Software is difficult and costly to modify correctly. Automating tiresome mechanical tasks such as program restructuring is one approach to reducing the burden of software maintenance. Several restructuring tools have been proposed and prototyped, all centered on the concept of meaning-preserving transformations similar in spirit to compiler optimizations. Like optimizing compilers, these tools rely on static analysis to reason about the correctness of program changes. However, the cost (in both time and space) of static analysis serves as the limiting factor for transformation tools, resulting in slow, complex tool designs that scale poorly for use on large systems.

To reduce these costs, this thesis proposes efficient, demand-driven flow analysis techniques as an alternate to traditional, compiler-based methods. These techniques operate directly on the abstract syntax tree (AST), the data structure most appropriate for use in a source-to-source tool architecture. By eliminating the need for other program representations such as the standard control flow graph (CFG) or program dependence graph (PDG), this approach greatly simplifies program modification.

A key contribution of this work is the idea of virtual control flow, a method for computing the control successors or predecessors of individual AST expressions on demand. This method handles all types of structured and unstructured jumps found in an imperative programming language such as C. Virtual control flow couples well with demand-driven data flow analysis to minimize the cost of determining semantic information. To conservatively estimate data flow relationships, the effects of aliasing between memory locations can be inexpensively approximated using flow-insensitive points-to analysis based on type inference.

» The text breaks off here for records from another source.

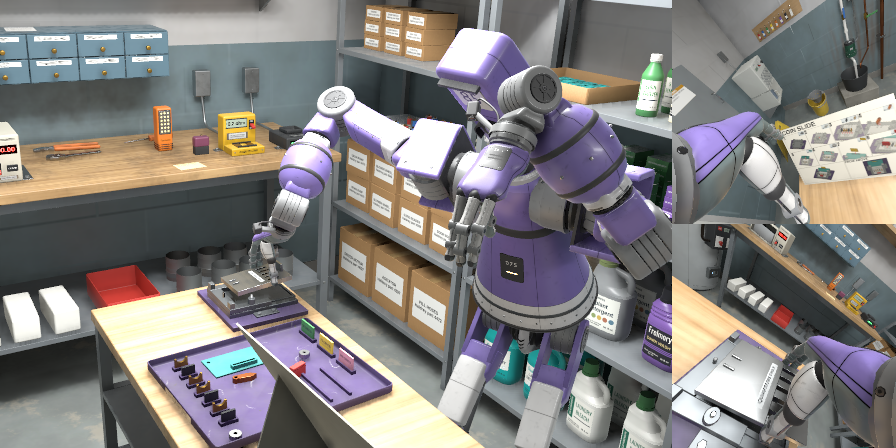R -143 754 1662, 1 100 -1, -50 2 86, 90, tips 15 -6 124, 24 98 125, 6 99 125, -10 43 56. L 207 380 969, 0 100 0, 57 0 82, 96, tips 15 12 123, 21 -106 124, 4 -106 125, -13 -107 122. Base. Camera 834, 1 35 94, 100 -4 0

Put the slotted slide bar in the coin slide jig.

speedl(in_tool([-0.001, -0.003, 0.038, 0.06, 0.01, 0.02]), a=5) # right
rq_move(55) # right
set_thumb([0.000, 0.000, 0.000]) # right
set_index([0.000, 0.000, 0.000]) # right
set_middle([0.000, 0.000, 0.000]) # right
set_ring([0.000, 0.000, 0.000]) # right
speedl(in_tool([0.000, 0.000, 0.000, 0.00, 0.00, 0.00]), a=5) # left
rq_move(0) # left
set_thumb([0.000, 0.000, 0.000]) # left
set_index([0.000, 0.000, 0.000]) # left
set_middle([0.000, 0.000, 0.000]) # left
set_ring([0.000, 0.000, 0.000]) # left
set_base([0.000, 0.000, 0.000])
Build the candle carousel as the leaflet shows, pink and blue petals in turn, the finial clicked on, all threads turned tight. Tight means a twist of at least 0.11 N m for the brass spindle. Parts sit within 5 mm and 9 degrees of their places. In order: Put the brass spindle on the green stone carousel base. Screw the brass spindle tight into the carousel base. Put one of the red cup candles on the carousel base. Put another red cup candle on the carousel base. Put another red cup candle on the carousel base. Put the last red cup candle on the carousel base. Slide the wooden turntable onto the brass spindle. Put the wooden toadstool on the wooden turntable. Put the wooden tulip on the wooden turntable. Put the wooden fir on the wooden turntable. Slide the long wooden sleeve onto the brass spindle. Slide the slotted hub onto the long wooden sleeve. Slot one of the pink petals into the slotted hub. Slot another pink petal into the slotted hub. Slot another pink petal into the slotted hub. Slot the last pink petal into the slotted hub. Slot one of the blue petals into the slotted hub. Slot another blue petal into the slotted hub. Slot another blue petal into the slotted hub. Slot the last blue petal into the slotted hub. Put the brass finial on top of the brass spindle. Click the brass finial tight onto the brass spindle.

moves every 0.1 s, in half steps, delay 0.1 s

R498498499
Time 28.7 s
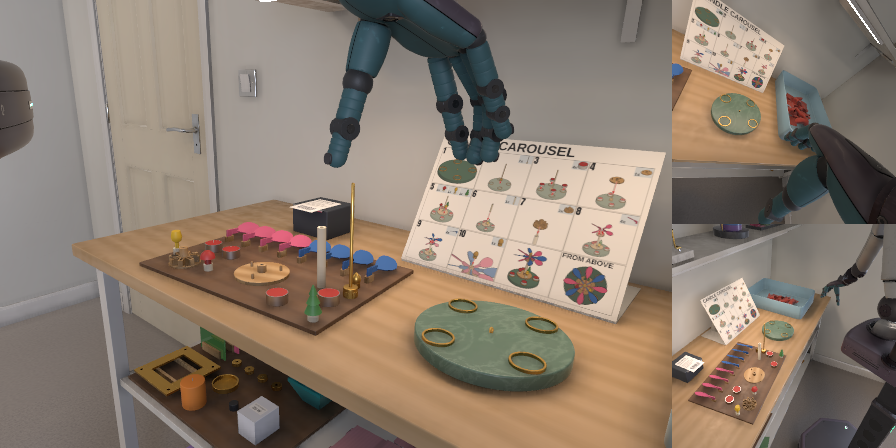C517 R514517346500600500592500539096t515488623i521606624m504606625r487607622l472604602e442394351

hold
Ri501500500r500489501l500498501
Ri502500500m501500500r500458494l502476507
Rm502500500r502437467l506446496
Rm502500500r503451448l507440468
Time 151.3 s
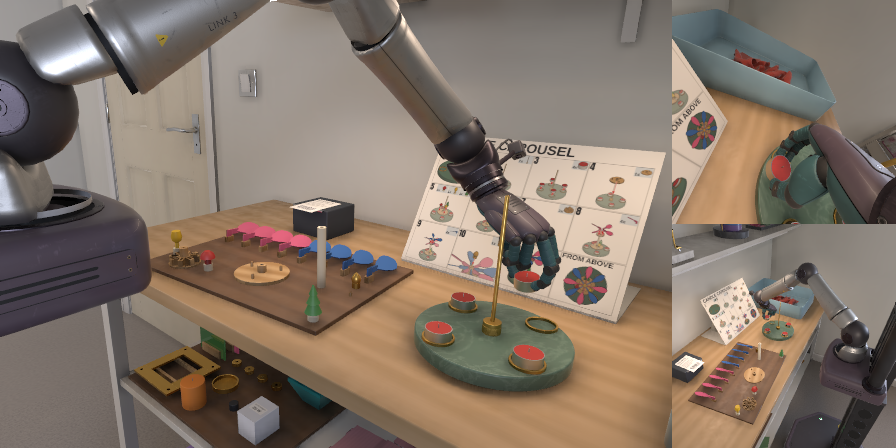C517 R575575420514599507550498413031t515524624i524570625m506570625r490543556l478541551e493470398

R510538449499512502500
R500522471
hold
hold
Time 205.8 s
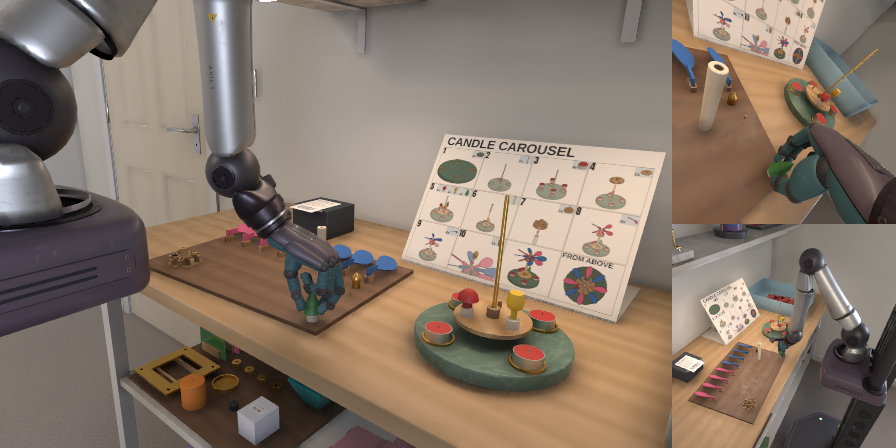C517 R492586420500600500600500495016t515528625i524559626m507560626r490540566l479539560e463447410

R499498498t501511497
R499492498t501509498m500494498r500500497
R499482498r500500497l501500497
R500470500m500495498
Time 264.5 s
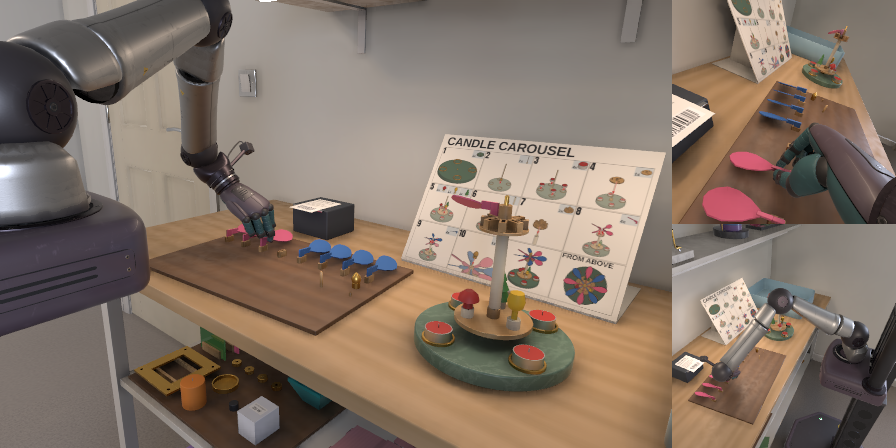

These techniques were implemented in a prototype tool called Cstructure to support a simple restructuring transformation for reordering program statements. To check that this transformation does not change the program's behavior requires syntax, control flow and data dependence analysis. Experimental results on three programs ranging in size from 72,000 to 213,000 lines of code demonstrate the performance advantages of such aggressive demand-driven approaches. For the largest program, gcc, check times for the average statement were 50 milliseconds on a desktop workstation.